Smith was Executive Producer for most of Barbra Streisand's specials, including the May 2, 2001 telecast of her AFI Life Achievement Award, as well as the AFI Life Achievement Award honoring Tom Hanks, the I Love Lucy 50th Anniversary, and The Mary Tyler Moore Show Reunion.

In 2003, he served as Executive Producer on 100 Years of Hope and Humor, which honored Bob Hope's 100th birthday. In 2009, he produced the opening ceremonies for the Special Olympic World Winter Games held in Boise, Idaho.

==Death==
Smith died on July 19, 2025 at his home in Los Angeles.
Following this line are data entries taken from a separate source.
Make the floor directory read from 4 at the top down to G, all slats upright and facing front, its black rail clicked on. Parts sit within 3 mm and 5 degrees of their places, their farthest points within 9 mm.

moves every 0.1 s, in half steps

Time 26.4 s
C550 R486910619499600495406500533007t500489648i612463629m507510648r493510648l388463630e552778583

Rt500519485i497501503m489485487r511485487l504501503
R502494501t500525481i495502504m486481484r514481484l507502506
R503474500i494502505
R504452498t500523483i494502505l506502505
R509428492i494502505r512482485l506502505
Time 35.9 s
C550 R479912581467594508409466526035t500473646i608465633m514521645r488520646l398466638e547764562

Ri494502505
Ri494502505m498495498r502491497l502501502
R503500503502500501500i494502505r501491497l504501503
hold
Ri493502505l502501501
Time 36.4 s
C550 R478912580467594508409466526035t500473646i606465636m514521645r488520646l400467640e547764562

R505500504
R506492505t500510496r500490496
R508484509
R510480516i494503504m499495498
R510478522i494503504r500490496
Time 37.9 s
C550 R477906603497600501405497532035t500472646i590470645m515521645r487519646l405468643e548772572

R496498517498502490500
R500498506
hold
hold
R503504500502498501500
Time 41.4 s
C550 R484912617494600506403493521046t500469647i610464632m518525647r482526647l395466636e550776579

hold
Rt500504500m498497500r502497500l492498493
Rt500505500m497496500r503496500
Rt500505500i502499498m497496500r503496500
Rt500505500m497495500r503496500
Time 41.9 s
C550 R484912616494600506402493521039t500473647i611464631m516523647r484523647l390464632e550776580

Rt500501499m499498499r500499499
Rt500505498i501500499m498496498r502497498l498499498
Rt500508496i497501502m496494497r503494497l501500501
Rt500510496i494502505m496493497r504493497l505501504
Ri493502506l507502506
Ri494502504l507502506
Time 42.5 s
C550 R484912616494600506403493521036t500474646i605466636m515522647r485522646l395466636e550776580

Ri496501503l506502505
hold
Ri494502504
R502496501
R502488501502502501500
He was 90 years old.

== Notable Credits ==

=== As Producer ===

- Homeward Bound Telethon (2013)
- Emmy's Greatest Moments (2004)
- I Love Lucy's 50th Anniversary Special (2001)
- ABC 2000: The Millennium (1999)
- AFI's 100 Years...100 Movies series (1998–2008)
- Barbra Streisand: The Concert (1994)
- Tony Awards (1993–2003)
- The Star Wars Holiday Special (1978)

=== As Director ===

- AFI’s 100 Years...100 Cheers (2006)
- AFI’s 100 Years...100 Songs (2004)
- 45th Annual L.A. Holiday Celebration (2004)
- Snowden on Ice (1997)

=== As Writer ===

- AFI's 100 Years...100 Movies (1998)
- 50 Years of Television (1997)
- The People's Choice Awards (1991)
- Neil Diamond: Greatest Hits Live (1988)

=== As Art Director ===

- The Judy Garland Show (1962)

== Legacy and recognition ==
Gary Smith was recognized throughout his career with numerous accolades, particularly from the Television Academy, earning over 30 Emmy nominations and multiple wins.

=== Emmy Awards and Nominations ===
Wins

- 1998 – Outstanding Variety, Music or Comedy Special – The 1997 Tony Awards (CBS)
- 1995 – Outstanding Variety, Music or Comedy Special – Barbra Streisand: The Concert (HBO)
- 1979 – Outstanding Comedy-Variety or Music Program – Steve & Eydie Celebrate Irving Berlin (NBC)
- 1978 – Outstanding Special – Comedy-Variety or Music – Bette Midler: Ol’ Red Hair Is Back (NBC)
- 1971 – Outstanding Single Program – Variety or Musical – Singer Presents Burt Bacharach (CBS)
- 1962 – Outstanding Achievement in Art Direction and Scenic Design – Perry Como's Kraft Music Hall (NBC)

Notable Nominations

- 2008 – AFI's 100 Years...100 Movies – 10th Anniversary Edition
- 2007 – AFI's 100 Years...100 Cheers
- 2004 – AFI's 100 Years...100 Heroes & Villains
- 2003 – AFI's 100 Years...100 Passions
- 2003 – 100 Years of Hope and Humor
- 2002 – AFI's 100 Years...100 Thrills
- 2002 – I Love Lucy 50th Anniversary Special
- 2000 – Disney’s Young Musicians Symphony Orchestra
- 1997 – The 50th Annual Tony Awards
- 1997 – John F. Kennedy Center 25th Anniversary Celebration
- 1995 – Disney's Young Musicians Symphony Orchestra
- 1994 – The Tony Awards
- 1993 – Disney's Young Musicians Symphony Orchestra
- 1988 – The 14th Annual People's Choice Awards
- 1983 – The Winds of War
- 1977 – Peter Pan (Hallmark Hall of Fame)
- 1977 – The Neil Diamond Special
- 1976 – Steve and Eydie: Our Love is Here to Stay
- 1974 – Barbra Streisand...And Other Musical Instruments
- 1971 – Another Evening With Burt Bacharach
- 1968 – Herb Alpert and the Tijuana Brass
- 1964 – The Judy Garland Show
- 1961 – Perry Como's Kraft Music Hall

==Personal life==
Smith was married to his wife, Maxine, with whom he had two children. He had three other children from a previous marriage.